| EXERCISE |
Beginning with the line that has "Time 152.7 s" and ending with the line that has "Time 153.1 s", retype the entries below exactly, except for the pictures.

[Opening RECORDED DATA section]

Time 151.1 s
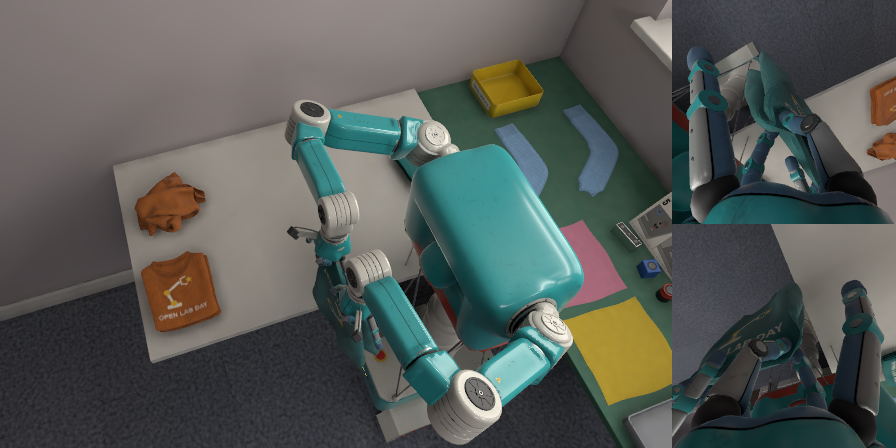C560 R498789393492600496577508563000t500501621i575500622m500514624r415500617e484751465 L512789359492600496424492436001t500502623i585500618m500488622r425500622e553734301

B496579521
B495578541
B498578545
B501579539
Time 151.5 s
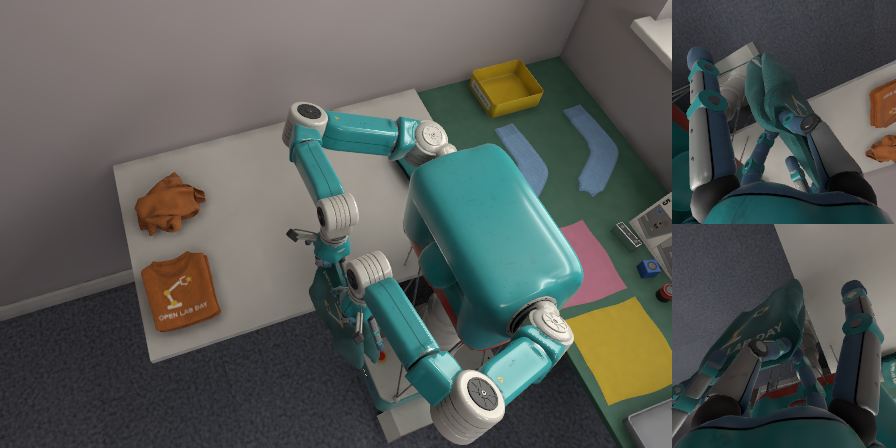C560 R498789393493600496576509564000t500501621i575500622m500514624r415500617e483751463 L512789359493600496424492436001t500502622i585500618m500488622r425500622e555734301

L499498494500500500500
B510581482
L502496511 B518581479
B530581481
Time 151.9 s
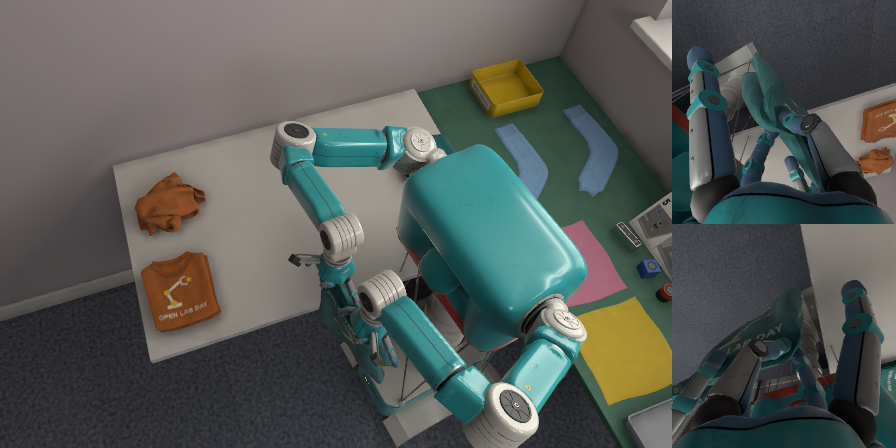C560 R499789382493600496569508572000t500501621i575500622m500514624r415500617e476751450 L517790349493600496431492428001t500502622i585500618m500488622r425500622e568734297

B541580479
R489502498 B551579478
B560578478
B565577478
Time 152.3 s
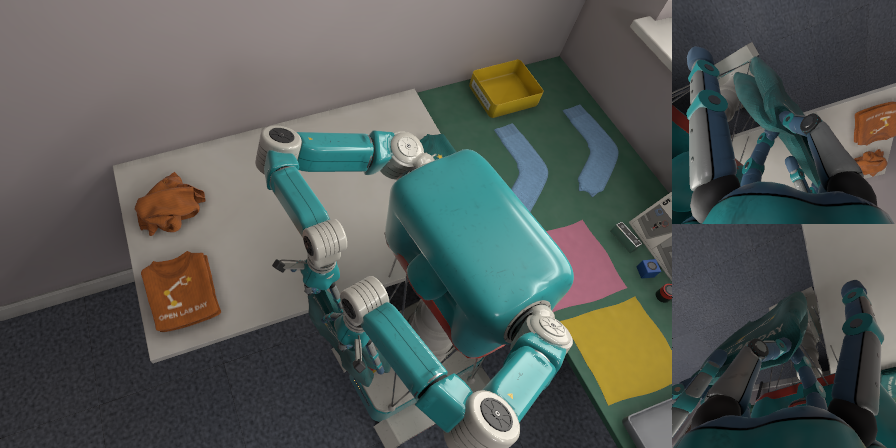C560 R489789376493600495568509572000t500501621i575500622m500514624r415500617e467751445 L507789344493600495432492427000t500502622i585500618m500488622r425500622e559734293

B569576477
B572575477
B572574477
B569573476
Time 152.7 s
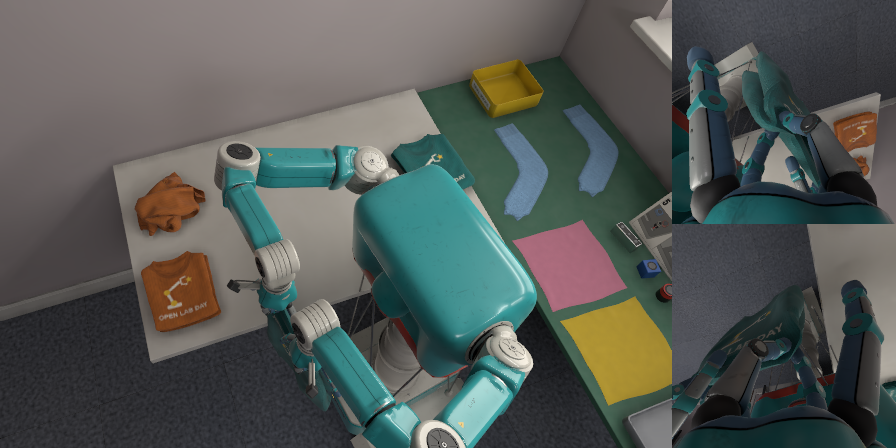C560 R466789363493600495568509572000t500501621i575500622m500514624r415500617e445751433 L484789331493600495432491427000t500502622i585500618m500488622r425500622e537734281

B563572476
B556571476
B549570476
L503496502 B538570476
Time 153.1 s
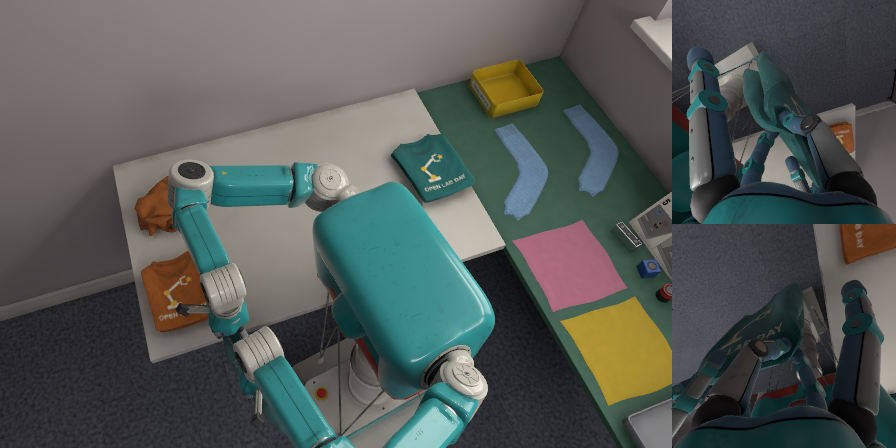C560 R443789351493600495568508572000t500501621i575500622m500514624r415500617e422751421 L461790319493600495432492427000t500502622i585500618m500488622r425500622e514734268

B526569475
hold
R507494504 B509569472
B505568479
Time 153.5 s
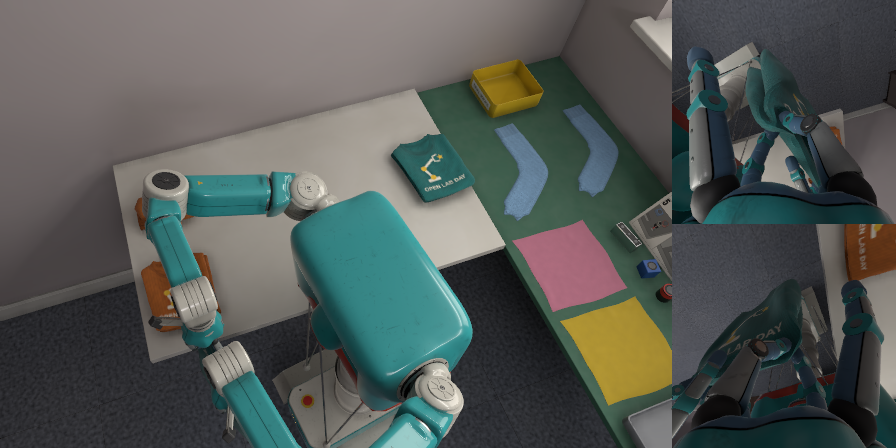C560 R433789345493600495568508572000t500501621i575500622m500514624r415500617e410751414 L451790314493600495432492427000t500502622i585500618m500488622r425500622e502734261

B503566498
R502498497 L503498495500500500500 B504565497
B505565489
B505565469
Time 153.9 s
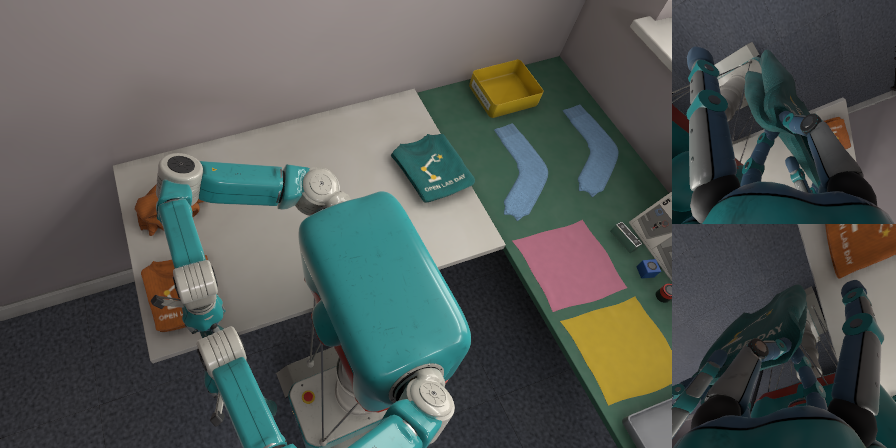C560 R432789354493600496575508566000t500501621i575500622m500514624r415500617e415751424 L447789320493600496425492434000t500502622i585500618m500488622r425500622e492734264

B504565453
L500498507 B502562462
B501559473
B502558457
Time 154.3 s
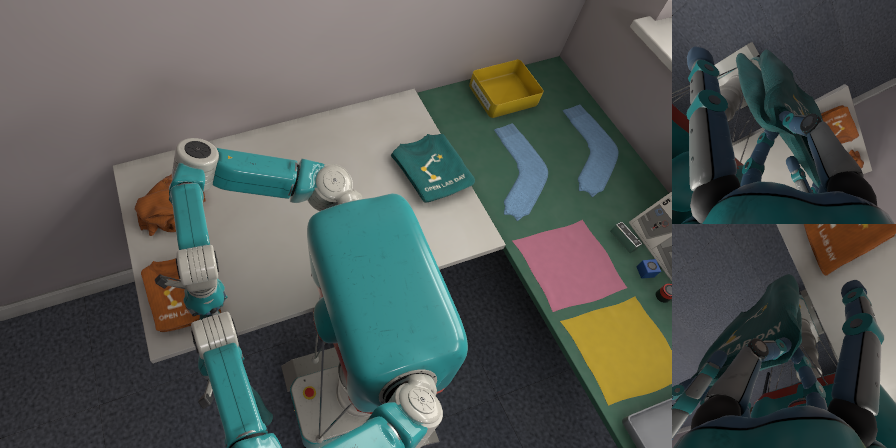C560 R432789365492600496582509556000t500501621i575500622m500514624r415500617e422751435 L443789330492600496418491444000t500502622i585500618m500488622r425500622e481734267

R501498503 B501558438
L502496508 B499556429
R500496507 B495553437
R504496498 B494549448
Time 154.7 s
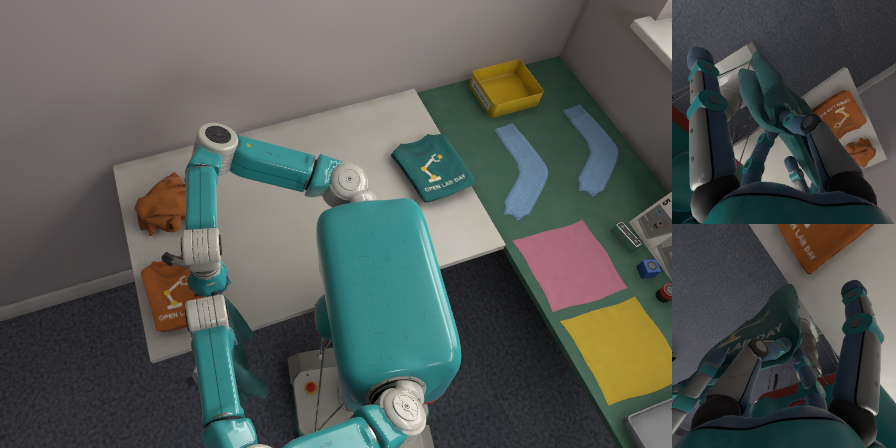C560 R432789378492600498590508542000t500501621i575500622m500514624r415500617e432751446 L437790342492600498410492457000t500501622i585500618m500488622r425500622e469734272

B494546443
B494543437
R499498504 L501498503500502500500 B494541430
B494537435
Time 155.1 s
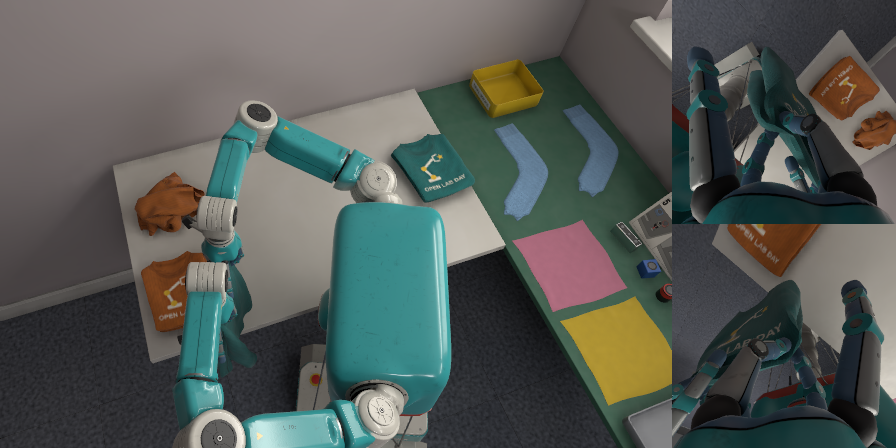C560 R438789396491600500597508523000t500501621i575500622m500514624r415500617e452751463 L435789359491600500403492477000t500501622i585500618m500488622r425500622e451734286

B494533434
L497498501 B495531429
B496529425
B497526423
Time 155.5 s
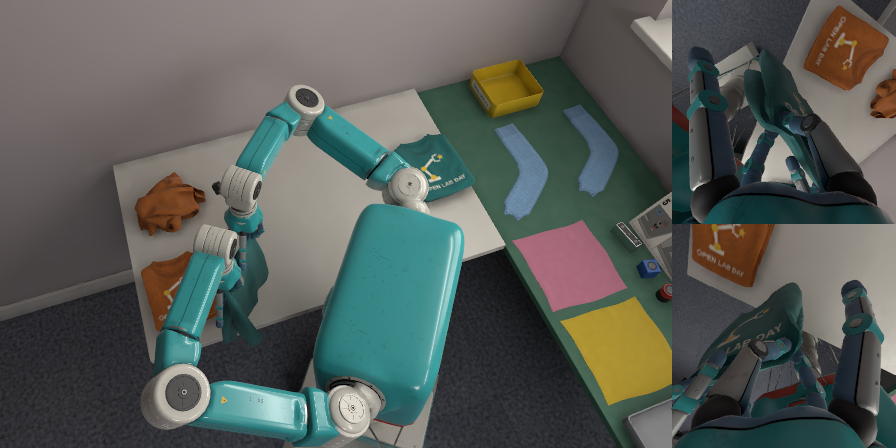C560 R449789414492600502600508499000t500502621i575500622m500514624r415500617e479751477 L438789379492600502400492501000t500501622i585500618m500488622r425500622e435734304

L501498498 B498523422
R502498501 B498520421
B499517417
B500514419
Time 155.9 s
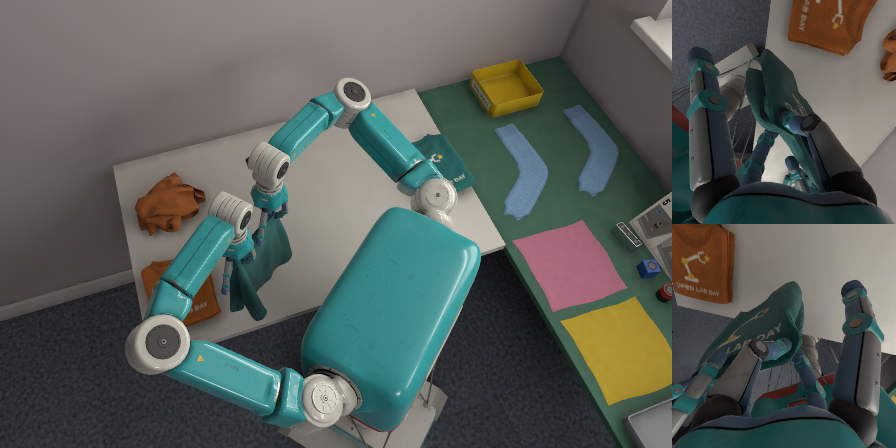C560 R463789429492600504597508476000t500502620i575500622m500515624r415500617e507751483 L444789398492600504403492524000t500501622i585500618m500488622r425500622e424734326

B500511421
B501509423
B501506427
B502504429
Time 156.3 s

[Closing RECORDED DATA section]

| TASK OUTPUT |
Time 152.7 s
C560 R466789363493600495568509572000t500501621i575500622m500514624r415500617e445751433 L484789331493600495432491427000t500502622i585500618m500488622r425500622e537734281

B563572476
B556571476
B549570476
L503496502 B538570476
Time 153.1 s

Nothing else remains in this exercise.